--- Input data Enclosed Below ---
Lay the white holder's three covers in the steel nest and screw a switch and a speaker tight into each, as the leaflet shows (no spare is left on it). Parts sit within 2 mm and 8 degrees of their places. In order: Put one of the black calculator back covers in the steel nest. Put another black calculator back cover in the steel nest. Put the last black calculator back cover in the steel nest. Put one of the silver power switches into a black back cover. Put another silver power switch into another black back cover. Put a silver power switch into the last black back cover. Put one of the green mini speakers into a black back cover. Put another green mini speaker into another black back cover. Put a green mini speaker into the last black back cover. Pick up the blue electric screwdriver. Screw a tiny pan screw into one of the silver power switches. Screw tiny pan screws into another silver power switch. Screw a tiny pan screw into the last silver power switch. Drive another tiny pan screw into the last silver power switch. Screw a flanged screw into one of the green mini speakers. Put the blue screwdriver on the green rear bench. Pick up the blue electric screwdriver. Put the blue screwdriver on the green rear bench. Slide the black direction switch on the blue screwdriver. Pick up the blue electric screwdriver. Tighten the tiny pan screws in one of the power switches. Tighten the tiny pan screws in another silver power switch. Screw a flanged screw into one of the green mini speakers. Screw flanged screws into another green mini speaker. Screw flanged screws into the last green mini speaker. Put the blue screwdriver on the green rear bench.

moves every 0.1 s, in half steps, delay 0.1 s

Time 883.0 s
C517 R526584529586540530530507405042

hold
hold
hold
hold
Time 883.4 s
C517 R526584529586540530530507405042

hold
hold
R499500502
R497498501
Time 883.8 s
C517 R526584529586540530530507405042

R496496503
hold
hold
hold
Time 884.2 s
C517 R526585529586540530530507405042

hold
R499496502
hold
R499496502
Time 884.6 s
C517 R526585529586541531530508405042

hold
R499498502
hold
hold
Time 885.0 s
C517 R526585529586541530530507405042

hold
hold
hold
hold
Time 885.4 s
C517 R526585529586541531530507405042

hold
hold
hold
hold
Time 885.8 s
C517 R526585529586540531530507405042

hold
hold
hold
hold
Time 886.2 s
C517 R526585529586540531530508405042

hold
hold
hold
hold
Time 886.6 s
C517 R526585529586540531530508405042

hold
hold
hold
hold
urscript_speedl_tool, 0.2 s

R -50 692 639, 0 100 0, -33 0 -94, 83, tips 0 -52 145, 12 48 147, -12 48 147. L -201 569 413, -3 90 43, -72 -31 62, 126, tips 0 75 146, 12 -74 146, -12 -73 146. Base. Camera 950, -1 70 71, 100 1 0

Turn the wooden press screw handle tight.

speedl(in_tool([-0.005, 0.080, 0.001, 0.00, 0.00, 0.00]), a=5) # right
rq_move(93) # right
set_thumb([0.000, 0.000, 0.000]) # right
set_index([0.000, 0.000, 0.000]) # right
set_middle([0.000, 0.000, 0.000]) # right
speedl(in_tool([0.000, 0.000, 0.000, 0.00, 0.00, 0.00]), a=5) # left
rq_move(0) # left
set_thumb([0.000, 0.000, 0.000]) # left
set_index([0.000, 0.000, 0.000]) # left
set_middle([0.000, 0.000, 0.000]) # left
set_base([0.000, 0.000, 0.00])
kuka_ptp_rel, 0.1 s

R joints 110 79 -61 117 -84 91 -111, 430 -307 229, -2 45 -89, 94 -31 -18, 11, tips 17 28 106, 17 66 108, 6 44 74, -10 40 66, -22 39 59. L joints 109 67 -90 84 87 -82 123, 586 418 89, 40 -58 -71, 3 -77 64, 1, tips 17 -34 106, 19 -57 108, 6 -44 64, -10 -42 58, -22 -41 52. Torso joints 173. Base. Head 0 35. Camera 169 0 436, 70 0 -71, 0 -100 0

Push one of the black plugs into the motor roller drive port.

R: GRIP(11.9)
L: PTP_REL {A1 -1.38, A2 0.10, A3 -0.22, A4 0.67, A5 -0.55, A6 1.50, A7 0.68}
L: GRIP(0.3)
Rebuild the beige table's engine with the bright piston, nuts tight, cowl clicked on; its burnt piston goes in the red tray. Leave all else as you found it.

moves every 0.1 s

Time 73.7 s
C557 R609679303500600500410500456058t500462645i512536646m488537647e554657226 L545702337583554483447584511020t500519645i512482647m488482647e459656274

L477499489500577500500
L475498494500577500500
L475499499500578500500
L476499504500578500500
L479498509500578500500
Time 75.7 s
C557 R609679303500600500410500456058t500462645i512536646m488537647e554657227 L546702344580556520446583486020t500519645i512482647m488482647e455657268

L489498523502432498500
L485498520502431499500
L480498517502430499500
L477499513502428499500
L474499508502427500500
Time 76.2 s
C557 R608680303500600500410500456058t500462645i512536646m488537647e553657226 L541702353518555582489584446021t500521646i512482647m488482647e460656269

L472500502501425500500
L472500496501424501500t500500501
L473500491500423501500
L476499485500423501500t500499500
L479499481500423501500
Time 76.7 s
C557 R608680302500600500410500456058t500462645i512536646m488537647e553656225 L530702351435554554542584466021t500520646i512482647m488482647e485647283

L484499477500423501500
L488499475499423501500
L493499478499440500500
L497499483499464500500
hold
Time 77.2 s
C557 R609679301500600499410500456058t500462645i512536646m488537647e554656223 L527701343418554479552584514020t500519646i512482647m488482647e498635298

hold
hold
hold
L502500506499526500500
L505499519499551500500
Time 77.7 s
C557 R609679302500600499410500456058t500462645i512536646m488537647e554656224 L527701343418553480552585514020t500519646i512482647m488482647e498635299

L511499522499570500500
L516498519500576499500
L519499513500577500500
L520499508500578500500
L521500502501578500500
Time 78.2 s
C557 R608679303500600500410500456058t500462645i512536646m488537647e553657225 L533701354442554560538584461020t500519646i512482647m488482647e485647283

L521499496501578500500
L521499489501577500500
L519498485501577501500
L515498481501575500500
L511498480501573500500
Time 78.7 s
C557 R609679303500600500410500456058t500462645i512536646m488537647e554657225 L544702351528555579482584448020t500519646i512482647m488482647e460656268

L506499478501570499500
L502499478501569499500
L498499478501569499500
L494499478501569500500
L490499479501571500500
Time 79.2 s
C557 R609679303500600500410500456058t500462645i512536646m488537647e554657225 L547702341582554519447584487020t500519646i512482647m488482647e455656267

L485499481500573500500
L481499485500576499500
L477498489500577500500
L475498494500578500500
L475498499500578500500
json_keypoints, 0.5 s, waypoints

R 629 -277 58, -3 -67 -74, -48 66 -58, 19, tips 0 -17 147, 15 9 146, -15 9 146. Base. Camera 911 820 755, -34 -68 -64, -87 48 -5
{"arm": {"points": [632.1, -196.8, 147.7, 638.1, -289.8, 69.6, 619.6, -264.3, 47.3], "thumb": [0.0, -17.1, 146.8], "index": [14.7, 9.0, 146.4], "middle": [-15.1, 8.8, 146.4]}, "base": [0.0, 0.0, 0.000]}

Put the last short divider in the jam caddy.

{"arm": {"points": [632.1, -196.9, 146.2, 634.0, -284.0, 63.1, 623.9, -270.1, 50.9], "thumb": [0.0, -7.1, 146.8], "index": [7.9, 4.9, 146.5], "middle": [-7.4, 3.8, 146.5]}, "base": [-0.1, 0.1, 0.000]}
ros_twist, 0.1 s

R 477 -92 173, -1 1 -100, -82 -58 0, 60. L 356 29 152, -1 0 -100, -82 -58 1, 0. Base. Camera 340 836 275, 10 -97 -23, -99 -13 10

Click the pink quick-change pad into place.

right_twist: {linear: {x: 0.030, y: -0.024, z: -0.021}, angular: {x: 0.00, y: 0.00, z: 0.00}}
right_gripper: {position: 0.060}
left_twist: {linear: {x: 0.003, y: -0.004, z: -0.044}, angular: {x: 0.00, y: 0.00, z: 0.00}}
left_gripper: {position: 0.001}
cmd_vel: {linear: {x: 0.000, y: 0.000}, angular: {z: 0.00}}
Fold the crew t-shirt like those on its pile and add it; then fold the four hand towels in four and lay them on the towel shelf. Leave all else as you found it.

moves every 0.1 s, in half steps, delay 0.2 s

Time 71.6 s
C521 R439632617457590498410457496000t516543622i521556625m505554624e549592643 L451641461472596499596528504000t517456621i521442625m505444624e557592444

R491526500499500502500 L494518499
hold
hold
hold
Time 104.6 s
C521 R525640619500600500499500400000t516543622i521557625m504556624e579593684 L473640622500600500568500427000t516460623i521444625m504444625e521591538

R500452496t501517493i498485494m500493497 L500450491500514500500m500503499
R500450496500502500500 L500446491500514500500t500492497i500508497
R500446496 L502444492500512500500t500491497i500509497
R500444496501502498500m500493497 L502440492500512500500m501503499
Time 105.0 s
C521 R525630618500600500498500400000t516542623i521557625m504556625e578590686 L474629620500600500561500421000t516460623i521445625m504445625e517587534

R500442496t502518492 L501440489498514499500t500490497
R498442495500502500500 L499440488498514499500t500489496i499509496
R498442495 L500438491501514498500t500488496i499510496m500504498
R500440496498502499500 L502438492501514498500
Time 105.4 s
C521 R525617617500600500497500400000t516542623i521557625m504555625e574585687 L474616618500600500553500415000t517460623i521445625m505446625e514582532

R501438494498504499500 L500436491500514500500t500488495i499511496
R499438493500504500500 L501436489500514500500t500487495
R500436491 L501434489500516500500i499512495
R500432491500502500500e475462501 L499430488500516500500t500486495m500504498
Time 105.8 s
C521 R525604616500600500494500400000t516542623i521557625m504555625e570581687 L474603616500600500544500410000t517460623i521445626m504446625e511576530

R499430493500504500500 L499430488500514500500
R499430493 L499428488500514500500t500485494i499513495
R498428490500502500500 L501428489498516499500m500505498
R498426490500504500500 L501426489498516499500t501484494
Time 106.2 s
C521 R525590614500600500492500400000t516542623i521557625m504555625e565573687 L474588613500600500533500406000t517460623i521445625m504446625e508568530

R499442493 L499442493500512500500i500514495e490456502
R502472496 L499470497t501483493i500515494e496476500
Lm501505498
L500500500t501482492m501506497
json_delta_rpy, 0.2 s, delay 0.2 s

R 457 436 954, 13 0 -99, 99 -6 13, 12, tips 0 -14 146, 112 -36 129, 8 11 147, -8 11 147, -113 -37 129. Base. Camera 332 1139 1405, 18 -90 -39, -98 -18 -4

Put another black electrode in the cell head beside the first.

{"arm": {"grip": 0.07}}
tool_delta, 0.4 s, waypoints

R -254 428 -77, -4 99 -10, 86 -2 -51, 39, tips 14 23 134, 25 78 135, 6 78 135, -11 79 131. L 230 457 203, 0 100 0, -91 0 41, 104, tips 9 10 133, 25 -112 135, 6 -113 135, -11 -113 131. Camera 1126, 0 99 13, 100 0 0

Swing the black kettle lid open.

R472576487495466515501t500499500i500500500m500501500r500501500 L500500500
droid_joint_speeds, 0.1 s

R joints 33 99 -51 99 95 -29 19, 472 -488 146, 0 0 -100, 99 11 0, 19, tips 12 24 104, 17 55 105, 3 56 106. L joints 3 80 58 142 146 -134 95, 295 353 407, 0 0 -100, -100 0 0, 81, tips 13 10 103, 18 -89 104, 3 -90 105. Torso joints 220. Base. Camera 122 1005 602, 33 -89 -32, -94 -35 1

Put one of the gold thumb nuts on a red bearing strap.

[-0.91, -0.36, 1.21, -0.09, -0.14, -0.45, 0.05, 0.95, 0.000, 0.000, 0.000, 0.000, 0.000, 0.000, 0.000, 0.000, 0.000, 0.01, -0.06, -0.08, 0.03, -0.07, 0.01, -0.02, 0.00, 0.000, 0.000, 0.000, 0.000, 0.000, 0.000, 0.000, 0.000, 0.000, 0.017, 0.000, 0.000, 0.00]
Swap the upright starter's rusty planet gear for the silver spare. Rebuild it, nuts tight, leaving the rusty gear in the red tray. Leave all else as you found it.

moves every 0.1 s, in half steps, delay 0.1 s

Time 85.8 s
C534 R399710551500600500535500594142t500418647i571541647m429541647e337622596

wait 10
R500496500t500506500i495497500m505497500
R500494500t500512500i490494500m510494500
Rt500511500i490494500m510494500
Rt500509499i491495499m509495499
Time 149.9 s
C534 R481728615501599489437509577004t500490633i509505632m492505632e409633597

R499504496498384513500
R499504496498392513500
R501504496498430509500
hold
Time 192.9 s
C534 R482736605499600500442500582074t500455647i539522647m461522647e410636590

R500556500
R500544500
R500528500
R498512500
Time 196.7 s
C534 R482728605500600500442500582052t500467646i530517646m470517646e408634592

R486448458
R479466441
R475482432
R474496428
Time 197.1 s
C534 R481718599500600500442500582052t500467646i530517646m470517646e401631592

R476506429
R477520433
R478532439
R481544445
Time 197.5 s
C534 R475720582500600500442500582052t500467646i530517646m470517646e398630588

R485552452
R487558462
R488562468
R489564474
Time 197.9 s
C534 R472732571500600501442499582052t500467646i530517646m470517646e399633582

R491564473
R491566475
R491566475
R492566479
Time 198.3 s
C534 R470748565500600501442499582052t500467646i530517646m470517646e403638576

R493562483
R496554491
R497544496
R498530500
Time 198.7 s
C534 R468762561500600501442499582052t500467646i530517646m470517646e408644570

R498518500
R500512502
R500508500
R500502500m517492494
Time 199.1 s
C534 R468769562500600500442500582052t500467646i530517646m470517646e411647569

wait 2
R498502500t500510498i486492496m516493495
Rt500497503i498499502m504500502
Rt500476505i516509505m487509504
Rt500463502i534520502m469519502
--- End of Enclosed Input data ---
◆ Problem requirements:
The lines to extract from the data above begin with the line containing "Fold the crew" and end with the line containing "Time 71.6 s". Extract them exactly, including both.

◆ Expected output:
Fold the crew t-shirt like those on its pile and add it; then fold the four hand towels in four and lay them on the towel shelf. Leave all else as you found it.

moves every 0.1 s, in half steps, delay 0.2 s

Time 71.6 s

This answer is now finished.